Did NASA Engineers intend to create the iPod?

The Next 100 Years - George FriedmanAs school leaders, predicting the future seems to be an expectation. That expectation comes with one caveat — protect the traditional yet predicting and preparing children for an unclear future. Futures committees, strategic plans, think tanks, and forums all seek to illuminate what the future may hold and how we can “backwards plan” to get there. I just finished a George Friedman’s fascinating book, The Next 100 Years – A Forecast for the 21st Century.  He comments “reasonable people are incapable of predicting the future.” Economists talk about the invisible hand, in which self-interested, short –term activities of people lead to what Adam Smith called the “wealth of nations.” In geopolitics this is the pursuit of short-term self-interest by nations and by their leaders lead, if not to the wealth of nations, then at least to the predictable behavior and, the ability to forecast the shape of the future international system.

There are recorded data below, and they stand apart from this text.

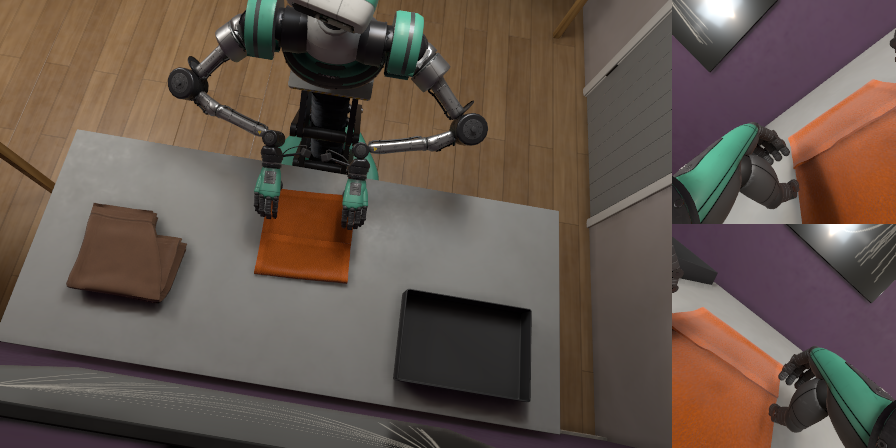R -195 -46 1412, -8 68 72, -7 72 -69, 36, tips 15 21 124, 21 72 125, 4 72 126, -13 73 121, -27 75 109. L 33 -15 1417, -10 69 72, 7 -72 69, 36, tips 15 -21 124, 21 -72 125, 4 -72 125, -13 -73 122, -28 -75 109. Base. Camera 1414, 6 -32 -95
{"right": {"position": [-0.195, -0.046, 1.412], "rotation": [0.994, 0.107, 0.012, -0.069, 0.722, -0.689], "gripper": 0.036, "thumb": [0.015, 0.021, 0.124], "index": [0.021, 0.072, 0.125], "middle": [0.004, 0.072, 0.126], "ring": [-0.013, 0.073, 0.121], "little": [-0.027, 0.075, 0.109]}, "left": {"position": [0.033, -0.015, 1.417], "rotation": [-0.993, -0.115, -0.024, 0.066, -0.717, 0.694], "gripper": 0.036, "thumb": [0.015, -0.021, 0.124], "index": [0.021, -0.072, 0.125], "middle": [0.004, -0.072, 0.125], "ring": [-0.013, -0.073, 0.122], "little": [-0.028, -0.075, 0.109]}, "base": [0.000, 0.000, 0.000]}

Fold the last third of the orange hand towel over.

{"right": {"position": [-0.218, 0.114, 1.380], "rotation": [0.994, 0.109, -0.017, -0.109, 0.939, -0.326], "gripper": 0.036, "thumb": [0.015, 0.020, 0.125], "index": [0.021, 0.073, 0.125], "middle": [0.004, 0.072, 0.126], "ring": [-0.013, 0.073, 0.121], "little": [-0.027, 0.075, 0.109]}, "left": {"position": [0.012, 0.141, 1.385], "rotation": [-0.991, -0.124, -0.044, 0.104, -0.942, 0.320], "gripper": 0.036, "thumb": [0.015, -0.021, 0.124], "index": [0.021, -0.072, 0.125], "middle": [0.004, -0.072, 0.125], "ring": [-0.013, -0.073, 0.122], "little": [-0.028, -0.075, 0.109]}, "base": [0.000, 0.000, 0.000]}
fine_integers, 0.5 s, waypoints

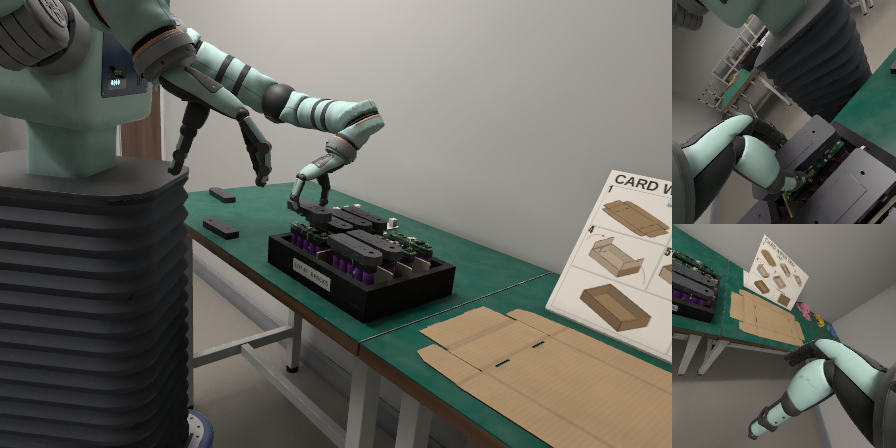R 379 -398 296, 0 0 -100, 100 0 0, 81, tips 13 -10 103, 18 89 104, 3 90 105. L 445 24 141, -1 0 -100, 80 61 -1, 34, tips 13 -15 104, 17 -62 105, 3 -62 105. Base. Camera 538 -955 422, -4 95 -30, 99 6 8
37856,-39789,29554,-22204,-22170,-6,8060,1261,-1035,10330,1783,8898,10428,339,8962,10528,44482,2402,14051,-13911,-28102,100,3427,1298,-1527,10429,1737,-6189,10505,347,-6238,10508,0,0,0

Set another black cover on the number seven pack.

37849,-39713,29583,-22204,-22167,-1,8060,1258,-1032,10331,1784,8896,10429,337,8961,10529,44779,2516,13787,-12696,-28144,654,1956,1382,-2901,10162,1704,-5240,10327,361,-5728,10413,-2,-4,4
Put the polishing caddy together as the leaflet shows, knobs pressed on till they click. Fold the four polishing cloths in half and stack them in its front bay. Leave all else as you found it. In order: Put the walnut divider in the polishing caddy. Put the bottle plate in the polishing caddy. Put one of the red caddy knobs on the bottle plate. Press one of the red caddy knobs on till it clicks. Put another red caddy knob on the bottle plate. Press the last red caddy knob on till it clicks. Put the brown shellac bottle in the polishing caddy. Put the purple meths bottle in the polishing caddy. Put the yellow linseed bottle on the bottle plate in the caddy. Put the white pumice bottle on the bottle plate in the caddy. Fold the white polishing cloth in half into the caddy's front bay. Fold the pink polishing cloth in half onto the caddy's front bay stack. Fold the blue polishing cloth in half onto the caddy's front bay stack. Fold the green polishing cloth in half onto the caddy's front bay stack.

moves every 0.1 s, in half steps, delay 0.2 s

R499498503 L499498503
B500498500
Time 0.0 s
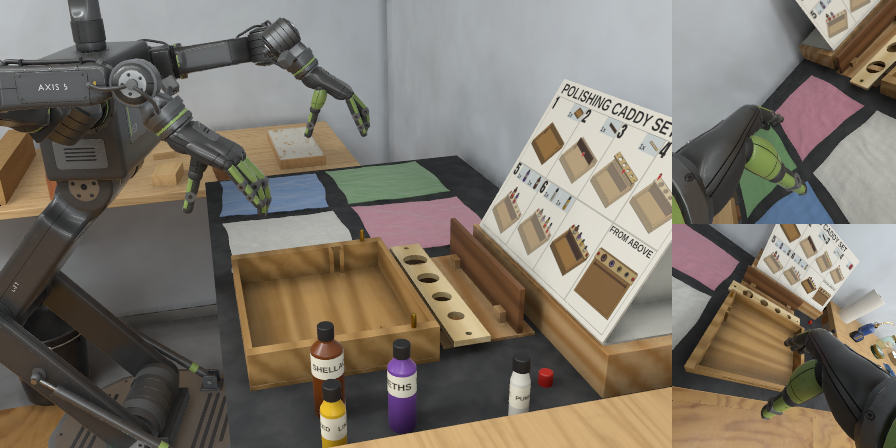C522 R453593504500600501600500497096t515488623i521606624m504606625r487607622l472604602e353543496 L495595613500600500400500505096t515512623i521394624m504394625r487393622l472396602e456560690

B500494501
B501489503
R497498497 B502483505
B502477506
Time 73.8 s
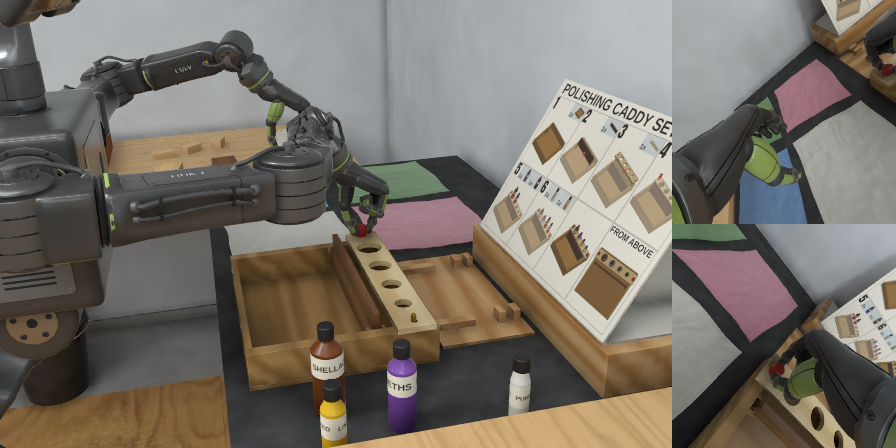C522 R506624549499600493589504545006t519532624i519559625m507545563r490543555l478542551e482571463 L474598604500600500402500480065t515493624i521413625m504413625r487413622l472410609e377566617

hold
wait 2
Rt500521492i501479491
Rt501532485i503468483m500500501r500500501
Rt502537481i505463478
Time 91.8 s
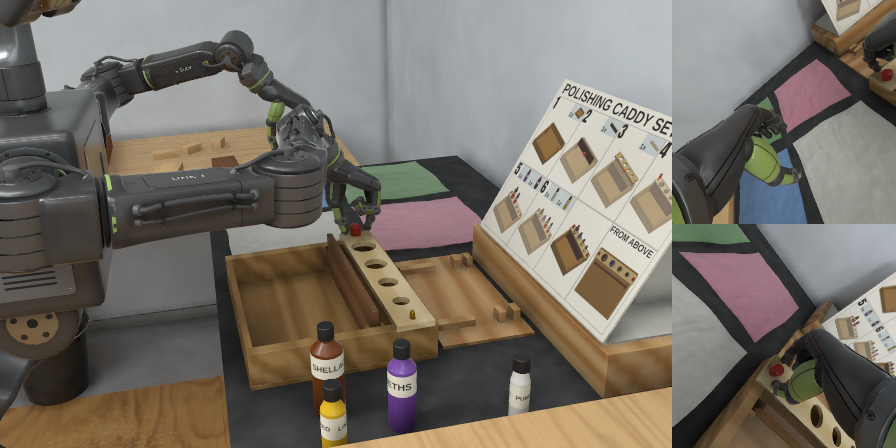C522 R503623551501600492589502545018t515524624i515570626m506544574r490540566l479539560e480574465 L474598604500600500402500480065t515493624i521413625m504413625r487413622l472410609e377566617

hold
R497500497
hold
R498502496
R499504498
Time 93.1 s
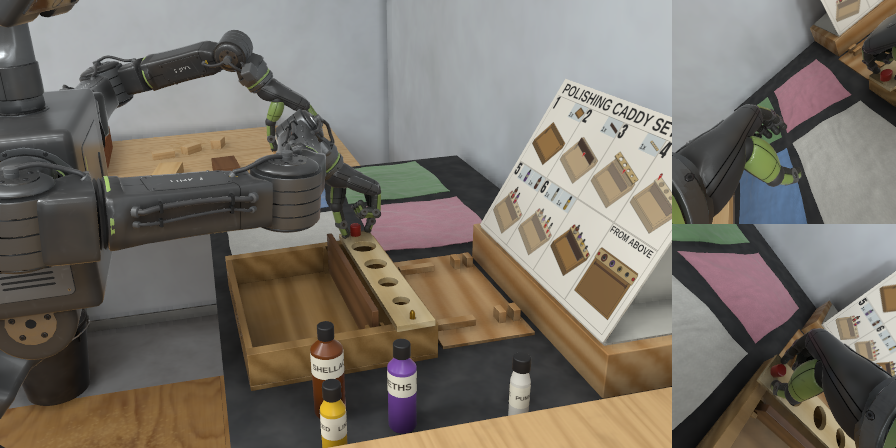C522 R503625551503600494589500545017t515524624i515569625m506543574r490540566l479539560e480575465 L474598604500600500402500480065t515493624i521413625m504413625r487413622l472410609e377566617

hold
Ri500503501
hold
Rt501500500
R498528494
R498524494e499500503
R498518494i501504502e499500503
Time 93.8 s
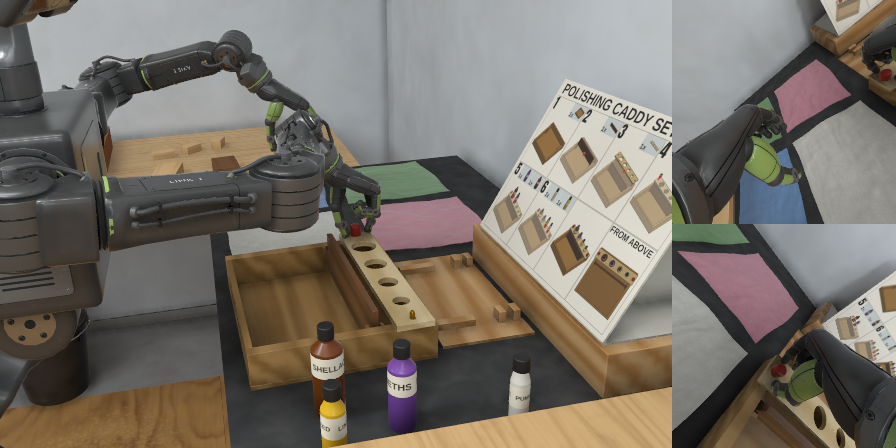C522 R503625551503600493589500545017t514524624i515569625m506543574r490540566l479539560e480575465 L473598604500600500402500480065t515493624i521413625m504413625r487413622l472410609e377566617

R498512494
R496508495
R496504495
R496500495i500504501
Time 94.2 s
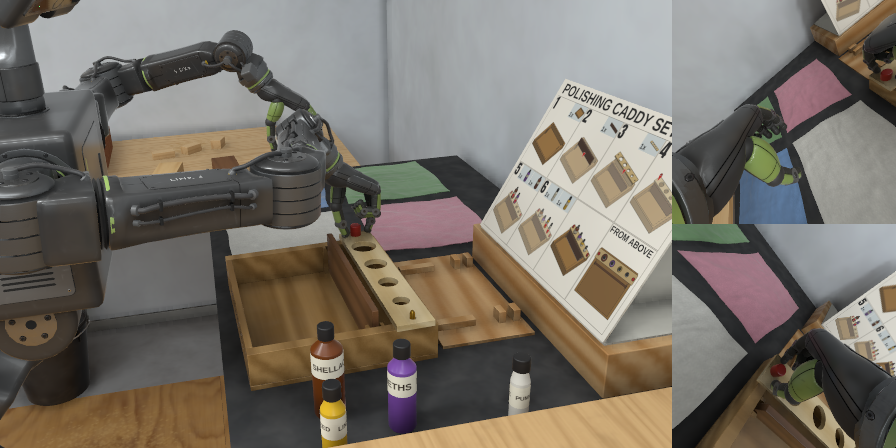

Think about history as a chess game in which there are many fewer moves than appears to be the case. The better player you are, the more you see the weaknesses of moves, and the number of moves shrinks to a very few. We can apply this principle to the future. We are deeply constrained in what we do by the time and place in which we live. And those actions we do take are foiled with consequences we didn’t intend. When NASA engineers used a microchip to build an on-board computer on a spacecraft, they did not intend to create the iPod.

When we put technology in the hands of children and educators, what was the original intention? What is the intention now?